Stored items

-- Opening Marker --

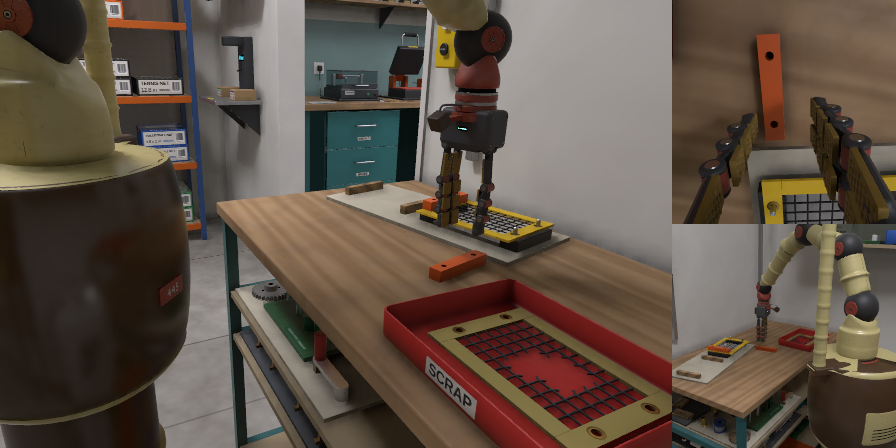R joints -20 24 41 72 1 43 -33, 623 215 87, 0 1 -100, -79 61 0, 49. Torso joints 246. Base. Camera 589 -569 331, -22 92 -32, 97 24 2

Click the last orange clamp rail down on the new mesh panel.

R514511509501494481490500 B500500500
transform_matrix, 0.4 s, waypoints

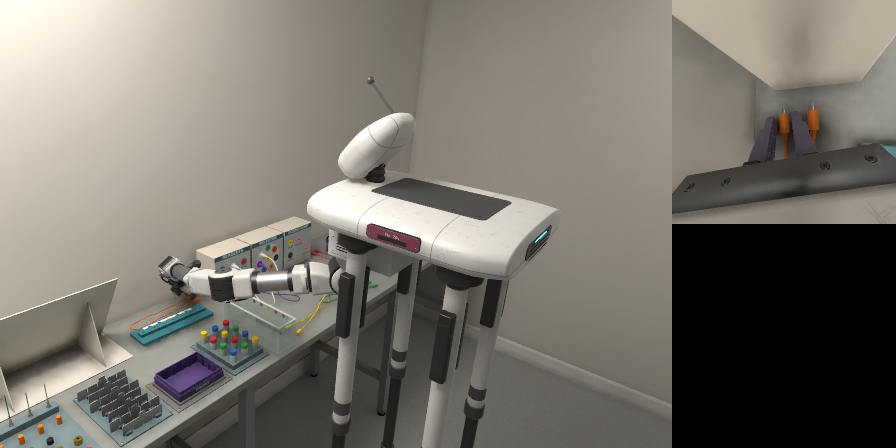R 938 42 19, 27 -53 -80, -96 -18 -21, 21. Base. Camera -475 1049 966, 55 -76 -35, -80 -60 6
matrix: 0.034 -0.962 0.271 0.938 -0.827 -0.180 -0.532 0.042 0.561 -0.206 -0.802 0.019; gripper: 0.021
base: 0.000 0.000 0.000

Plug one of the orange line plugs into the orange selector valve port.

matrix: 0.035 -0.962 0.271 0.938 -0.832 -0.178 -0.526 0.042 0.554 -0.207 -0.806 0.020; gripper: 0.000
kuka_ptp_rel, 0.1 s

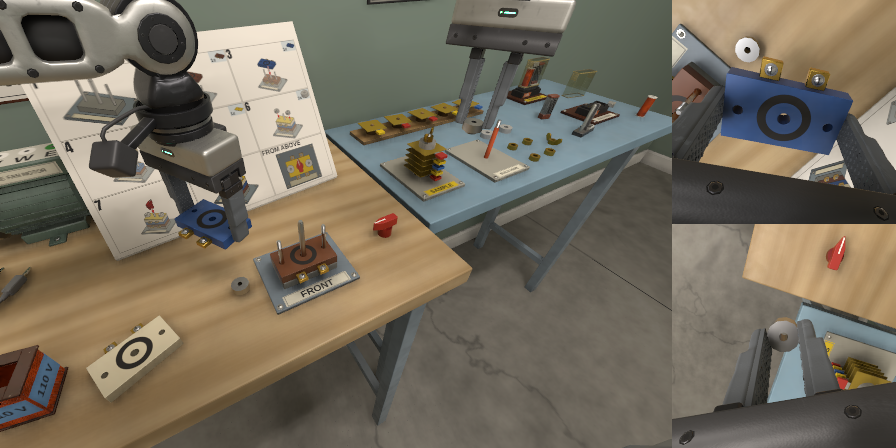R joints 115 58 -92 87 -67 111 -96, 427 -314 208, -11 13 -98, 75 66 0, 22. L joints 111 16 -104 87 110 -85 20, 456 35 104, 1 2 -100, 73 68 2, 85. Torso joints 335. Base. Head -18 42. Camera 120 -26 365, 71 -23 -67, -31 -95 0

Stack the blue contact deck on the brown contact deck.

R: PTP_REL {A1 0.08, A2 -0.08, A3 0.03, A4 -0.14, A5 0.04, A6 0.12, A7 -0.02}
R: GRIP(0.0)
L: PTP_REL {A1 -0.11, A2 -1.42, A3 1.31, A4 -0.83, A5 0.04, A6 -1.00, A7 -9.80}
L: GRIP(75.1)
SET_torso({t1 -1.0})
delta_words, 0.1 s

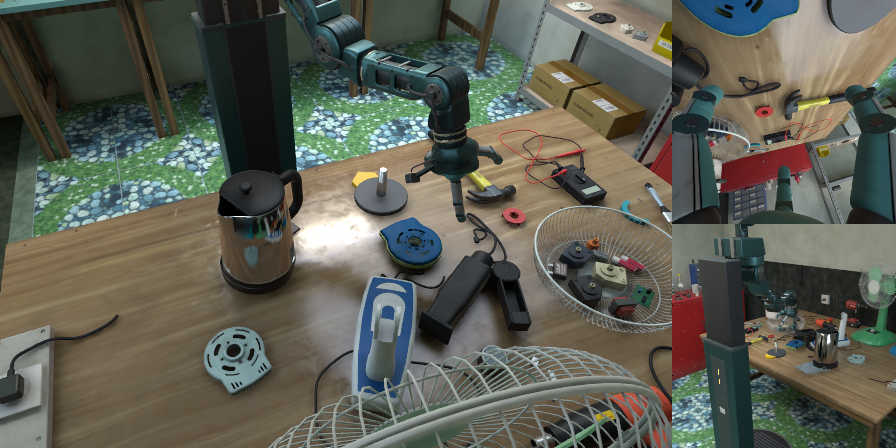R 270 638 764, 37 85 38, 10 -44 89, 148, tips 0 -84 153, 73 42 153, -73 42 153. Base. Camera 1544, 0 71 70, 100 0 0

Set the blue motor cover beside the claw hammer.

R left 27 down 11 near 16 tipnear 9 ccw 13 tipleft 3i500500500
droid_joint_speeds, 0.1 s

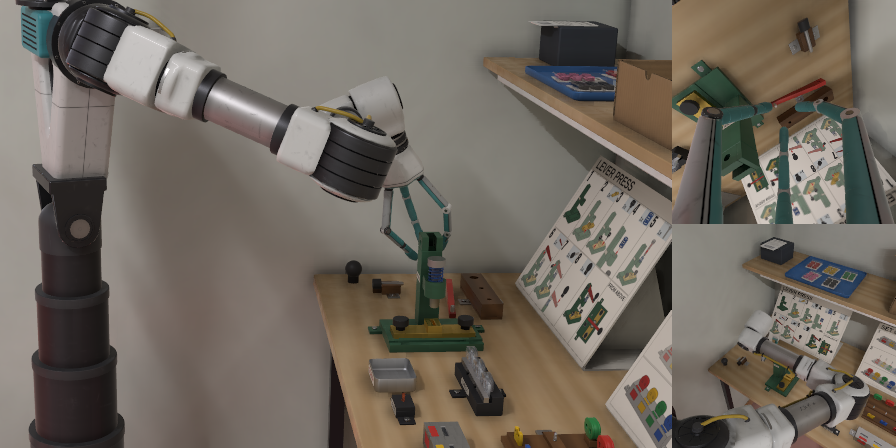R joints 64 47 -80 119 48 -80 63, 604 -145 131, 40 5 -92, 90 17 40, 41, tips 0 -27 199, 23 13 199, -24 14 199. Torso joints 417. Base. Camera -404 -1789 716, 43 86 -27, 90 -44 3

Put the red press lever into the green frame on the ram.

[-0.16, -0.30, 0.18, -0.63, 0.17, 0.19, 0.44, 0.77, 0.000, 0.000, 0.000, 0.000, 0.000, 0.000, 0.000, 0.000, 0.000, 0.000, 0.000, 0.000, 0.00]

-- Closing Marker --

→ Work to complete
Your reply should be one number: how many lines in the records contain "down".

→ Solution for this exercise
2